Intestinal Mucormycosis Presenting as Perforation Peritonitis in a 35 Year Old Diabetic Male

Abstract

Invasive mucormycosis causes extensive angioinvasive disease with high mortality rates in patients with risk factors. Gastrointestinal mucormycosis is a rare form of the disease with increasing number of cases being reported from developing countries. Early stages of the disease largely remain unrecognized due to non-specific symptoms and signs. We report a case of intestinal mucormycosis presenting as perforation peritonitis in a 35-year-old diabetic male.

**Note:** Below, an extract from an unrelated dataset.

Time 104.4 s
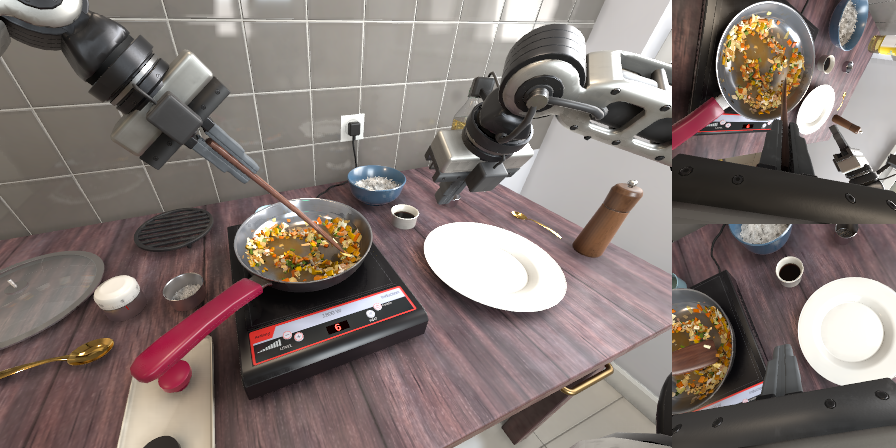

Keywords: Mucormycosis; Peritonitis; Angioinvasion

Introduction

Invasive mucormycosis is an uncommon disease particularly affecting immunocompromised individuals. Individuals with solid organ transplantation, heamatopoeitic stem cell malignancy, receiving corticosteroids or deferoxamine therapy and uncontrolled diabetics are specially at risk with notably high reported mortality rates [1]. Depending on the site involved, mucormycosis has been divided into rhinocerebral, pulmonary, gastrointestinal, cutaneous, isolated renal and disseminated forms [2]. Gastrointestinal involvement is rare with stomach, colon and small bowel being the usual sites of involvement [3].

Case Presentation

A 35 year old male presented to the emergency room with abdominal pain since 1 month which had a sudden increase in intensity associated with multiple episodes of vomiting and abdominal distension since 5 days. Patient was not a known diabetic and was not on any immunosuppressent drugs. He was in shock and abdominal examination revealed peritonitis. Investigations revealed deranged blood sugar levels and the erect chest X-ray showed gas under the right diaphragm. No viral marker was positive. A previous CECT of the abdomen done 20 days ago was suggestive of ascites, ileal thickening and decreased enhancement of terminal ileum (Figure 1 and 2). Patient was taken up for exploratory laparotomy, which revealed 2 liters of fecopurulent peritoneal contamination. A 3×3 cm perforation was identified in jejunum 10cm distal to duodenojejunal junction (Figure 3) with 30cm of gangrenous ileum with multiple perforations. Resection of the jejunal perforation and anastomosis was done with retrograde duodenostomy and distal feeding jejunostomy considering the contamination. Gangrenous ileal segment was resected and a double barrel ileostomy was formed. Histopathology revealed mucormycosis (Figure 4) when liposomal amphotericin B was started for the patient. Patient could not recover and expired postoperatively.

Discussion

Primary gastrointestinal disease is the least frequent form of presentation for mucormycosis. Early diagnosis and treatment are important considering the aggressive nature of the disease. Colonoscopy and biopsy of the affected segment may help prove the diagnosis. In other cases, biopsy after laparotomy paves the way [4]. Clinical diagnosis of the same is difficult due to non-specific clinical features with most of the diagnosis being formed after histopathological analysis post-surgery or postmortem [5]. Radiological features are non-specific and CECT features may include thickened bowel wall with intense and poor contrast enhancement suggestive of congested and necrotic areas, respectively [6]. A delay of therapy of more than 6 days has been shown to double the mortality rate [7]. The management of GIT mucormycosis involves surgical debridement and antifungal directed therapy (liposomal amphotericin B) [8,9]. There is a high reported mortality (63.9%) probably due to delay in diagnosis and rapid progression of the disease after angioinvasion [10]. In conclusion, GIT mucormycosis is a rare life threatening disease with high incidence in immunocompromised patients.

Acknowledgements

We acknowledge the role of Department of pathology, University College of Medical Sciences for providing relevant histopathology photograph.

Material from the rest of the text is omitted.